7th JUNE 2026

America Needs Fatima


SUNDAY, TENTH WEEK IN ORDINARY TIME

 

THE BODY AND BLOOD OF CHRIST

 

Dt 8: 2-3, 14b-16        Ps 147:12-15, 19-20        1 Cor 10:16-17         Jn 6: 51-58


 

EVERLASTING LOVE OF JESUS

 

On this feast day of the Body and Blood of Jesus, we reflect on the love of Jesus who gave His life for us through His death and resurrection and is physically present with us in the Holy Eucharist. This feast also reminds us of Jesus’ command to celebrate the sacrament of Holy Eucharist. On the night of the last supper, Jesus taught us the way in which the sacrament should be celebrated, He made himself our food in order to assimilate us to Himself, to make us live His life, to make us live in Him as He himself lives in His Father. Eucharist is a visible sign of an invisible grace instituted by Christ. It is the union of the soul with Christ by love and spiritual nourishment by increasing sanctifying grace.

 

The Eucharist is truly the sacrament of union and at the same time it is the clearest and most convincing proof that God calls us and pleads with us to come to intimate union with Himself. It is called the mystery of faith. Only faith can make us see God present under the appearance of Bread. When Jesus announced the institution of the Eucharist, many of his disciples were scandalized and some of His disciples who had been following Him went back and walked no more with Him. Faith is a gift from God. We should dispose ourselves by asking for this grace in humble, trusting prayer and by an active practise of faith. The more intense our faith the more it will appear in our attitude towards Jesus.

 

Eucharist is the source of great hope and confidence in our present life by increasing grace in us. It also increases our charity. With the growth of charity our passions are subdued. St Augustine says, “the increase of charity is the decrease of passion.” If the struggle against a certain fault or temptation sometimes becomes very violent and difficult, if inspite of all our efforts, we do not succeed in overcoming our nature, let us have confidence in the Blessed Sacrament.

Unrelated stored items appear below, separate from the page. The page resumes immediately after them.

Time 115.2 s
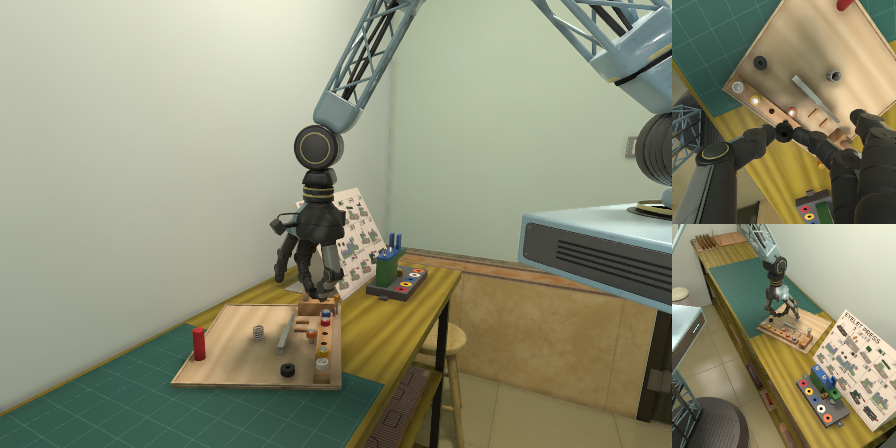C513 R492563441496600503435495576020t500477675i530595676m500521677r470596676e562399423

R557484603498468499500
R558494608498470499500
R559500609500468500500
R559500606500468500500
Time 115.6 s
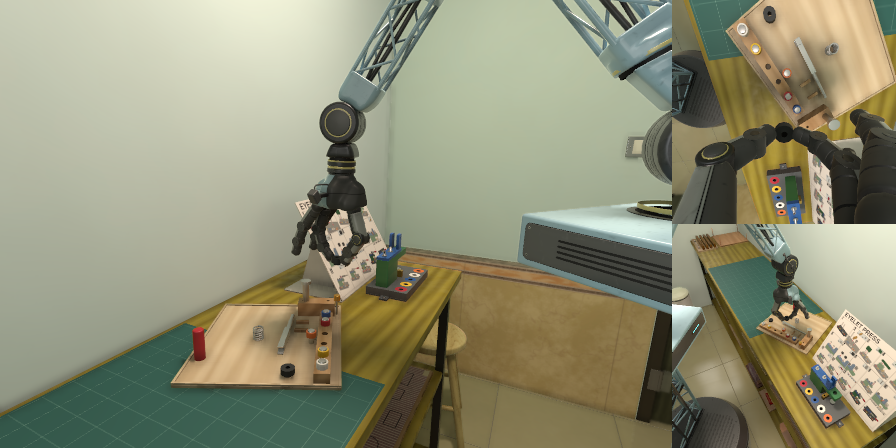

When Jesus comes to us, He can calm any storm and give us strength to win any kind of battle. Jesus is our hope.

 

The liturgy speaks about God’s everlasting love for His people, how much He loves them, how He leads the people of Israel forty years through the wilderness, how God feeds his people with manna in the wilderness, how God protects them from the fiery serpents, scorpions and from the thirsty ground, where there was no water, He gave them water from the rock and fed in the wilderness with manna. God loves His people with an everlasting love putting no condition on his love.

 

In the Gospel, Jesus speaks about His everlasting love in giving himself to be our food and drink. God loved the world so much that He gave His only Son to die on the cross for sinners and Jesus loved sinners so much that He offered His body and blood to be our food on our journey of faith. Jesus gives Himself to us every day in the holy sacrifice to be our companion and love in our daily struggles, to be with us forever not to leave us orphans as unwanted, forgotten but to be our companion all through our life. Lord Jesus, you instituted the sacrament of your Body and Blood because Your love exceeds all words. Burning with love for us, you desired to give yourself to us and took up Your dwelling in the consecrated host entirely and forever; you did this to remain with us forever.

 

Lord Jesus, you find Your delight in being with us but do we find ours in being with You. Do we who have the privilege of dwelling so near Your altar, perhaps even in your own house, find our delight in being with you? Is it not true that we pay very little attention to preparing ourselves each day as worthily as we can for the Eucharistic Banquet while we allow ourselves to be absorbed in so many things. Jesus comes to us every morning but does He always get a warm, delicate, attentive and loving welcome? He finds the hearts of His friends filled with thousand thoughts, distractions, worldly affections while there is little room for the divine guest. May the Eucharist draw us ever more deeply into the love of Christ, strengthen our faith and charity, and make our whole life a living testimony of His abiding presence.

 


Response: O Jerusalem, glorify the Lord!